CVE-2026-49461
Summary
by MITRE • 06/22/2026
pypdf is a free and open-source pure-python PDF library. Prior to 6.12.2, an attacker who uses this vulnerability can craft a PDF which leads to large memory usage. This requires extracting the text of a page which contains a form XObject with self-references. This vulnerability is fixed in 6.12.2.
Statistical analysis made it clear that VulDB provides the best quality for vulnerability data.
Analysis
by VulDB Data Team • 06/22/2026
The pypdf library presents a significant memory consumption vulnerability that affects versions prior to 6.12.2, creating a potential denial of service risk for applications relying on PDF text extraction functionality. This flaw specifically manifests when processing PDF documents containing form XObjects with self-referential structures, where the maliciously crafted PDF can cause excessive memory allocation during text extraction operations. The vulnerability stems from inadequate handling of recursive references within form XObjects, allowing an attacker to construct PDF files that trigger infinite or extremely deep recursive processing during text parsing. When applications attempt to extract text from pages containing these problematic form XObjects, the library enters into resource-intensive processing loops that can consume substantial system memory. This behavior aligns with common patterns found in software vulnerabilities related to unbounded recursion and insufficient input validation, particularly affecting parsing libraries that must handle complex document structures.
The technical implementation of this vulnerability involves the library's text extraction algorithm failing to properly detect and terminate recursive references within form XObjects during processing. When a PDF contains a form XObject that references itself either directly or through indirect chains, the parsing logic continues to traverse these references without proper termination conditions, leading to exponential memory growth. This type of vulnerability is categorized under CWE-400 as "Uncontrolled Resource Consumption" and demonstrates characteristics similar to infinite recursion patterns found in various parsing libraries. The operational impact extends beyond simple memory exhaustion, as applications using vulnerable versions may experience complete system instability or crash due to resource constraints. Attackers can exploit this by crafting PDF files with carefully constructed self-referential form XObjects that force the library into memory-hungry processing states during routine text extraction operations.
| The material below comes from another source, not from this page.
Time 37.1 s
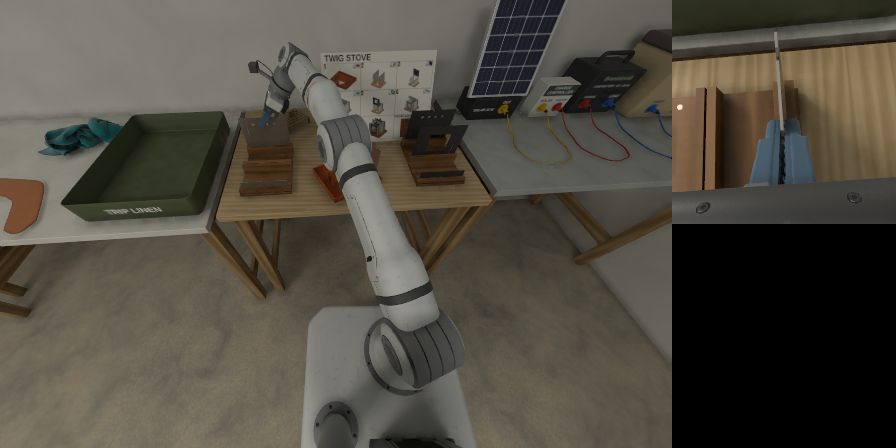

The security implications of this vulnerability are particularly concerning for web applications and services that process untrusted PDF uploads, as it provides an avenue for resource exhaustion attacks that can disrupt service availability. Systems utilizing pypdf for document processing, content analysis, or automated PDF handling become vulnerable to denial of service conditions where a single malicious PDF can cause memory allocation failures across multiple processes or threads. Organizations relying on this library for legitimate PDF processing tasks must consider the risk of cascading failures when processing documents from untrusted sources. The fix implemented in version 6.12.2 addresses this by introducing proper recursion detection and memory limiting mechanisms within the text extraction process, preventing the traversal of self-referential form XObjects beyond reasonable limits. This mitigation approach aligns with ATT&CK technique T1499.004 for "Resource Exhaustion" and demonstrates the importance of input validation and resource management in parsing libraries. The vulnerability highlights the critical need for robust memory management in document processing libraries, particularly those handling complex binary formats like PDF where recursive structures are common.